Lógicamente, hay un sinfín de alternativas para darse un gusto: en una cafetería de barrio, el café solo cuesta $850, mientras que el café con leche sale 1.100 pesos.

Un café negro en una cadena de cafeterías cuesta

Un café negro en una cadena de cafeterías cuesta $1.500

Es decir que si una persona se toma un café con leche por día en una cafetería, tres veces por semana, gastará al mes entre $13.200 y $30.000 sólo en café. Lógicamente, el monto puede depender del lugar donde se tome esta infusión.

Inflación y cambios de hábitos en el consumo

Como ocurre con otros productos, tanto alimentos como bebidas, los consumidores debieron ir modificando distintos hábitos ante la aceleración inflacionaria y la caída del poder adquisitivo. Migrar a segundas marcas o comprar en tamaños y formatos más accesibles, son parte de la nueva norma.

«Desde hace un año y medio vengo diciendo que el día 15 ya es fin de mes. Porque a partir de ese día se ve el cambio de conducta en la compra del cliente y en el pago. Tal vez los primeros días se compra la primera marca, pero después comienzan a buscar segundas marcas. Lo mismo en cuanto al medio de pago: los primeros días es con efectivo, débito, transferencia o QR; pero después es tarjeta de crédito», explicó Savore.

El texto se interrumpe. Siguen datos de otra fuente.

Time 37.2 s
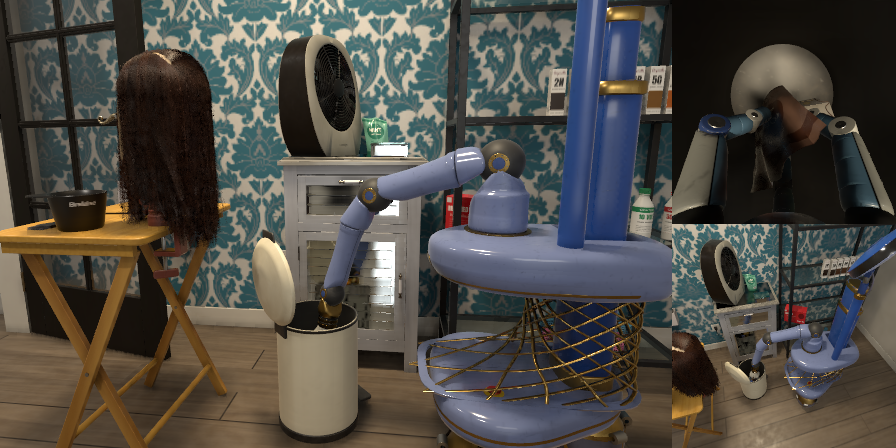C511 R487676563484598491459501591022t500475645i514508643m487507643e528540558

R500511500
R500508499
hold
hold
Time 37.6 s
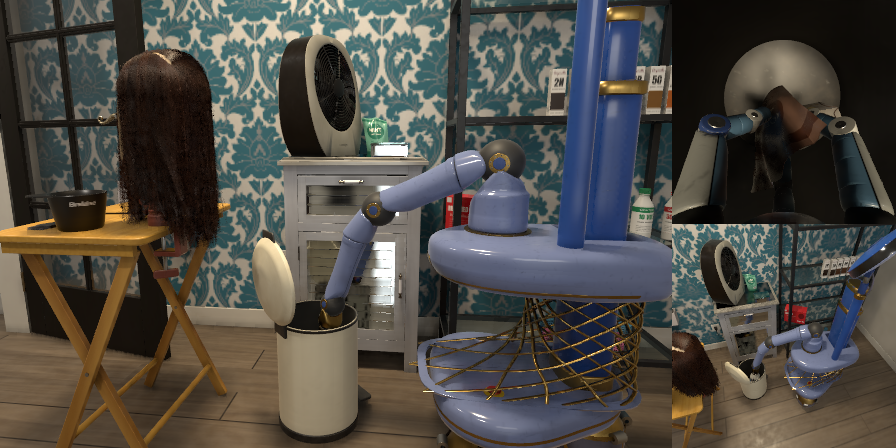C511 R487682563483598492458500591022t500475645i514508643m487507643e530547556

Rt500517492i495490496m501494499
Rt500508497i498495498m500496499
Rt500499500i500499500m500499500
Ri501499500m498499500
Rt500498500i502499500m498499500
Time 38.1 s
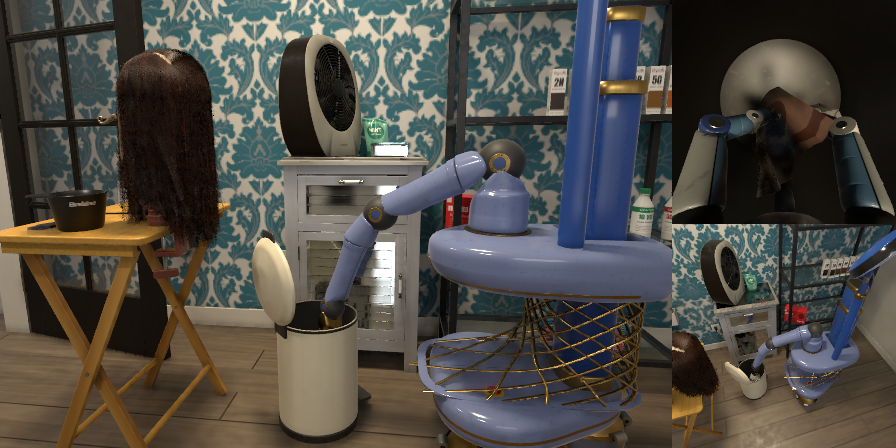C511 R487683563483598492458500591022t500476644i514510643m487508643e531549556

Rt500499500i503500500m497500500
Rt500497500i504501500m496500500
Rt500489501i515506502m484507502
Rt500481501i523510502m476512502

«El salto a las segundas marcas se viene viendo desde hace un año y medio. Ahora, yo no sé a qué marcas va a saltar la gente. Porque desde el 21 de noviembre a hoy, la mercadería duplicó el valor«, agregó el presidente de la Federación de Almaceneros bonaerenses.

De todas formas, sostuvo, «con el café no hay mucha escapatoria en cuanto a segundas marcas». Y concluyó: «No es como los fideos o las galletitas, que tenés distintas marcas. En el café hay pocos importadores. Puede haber alguna marca más económica, pero la diferencia es de un 10%. El café está caro y no hay resguardo. Es tomás o no tomás».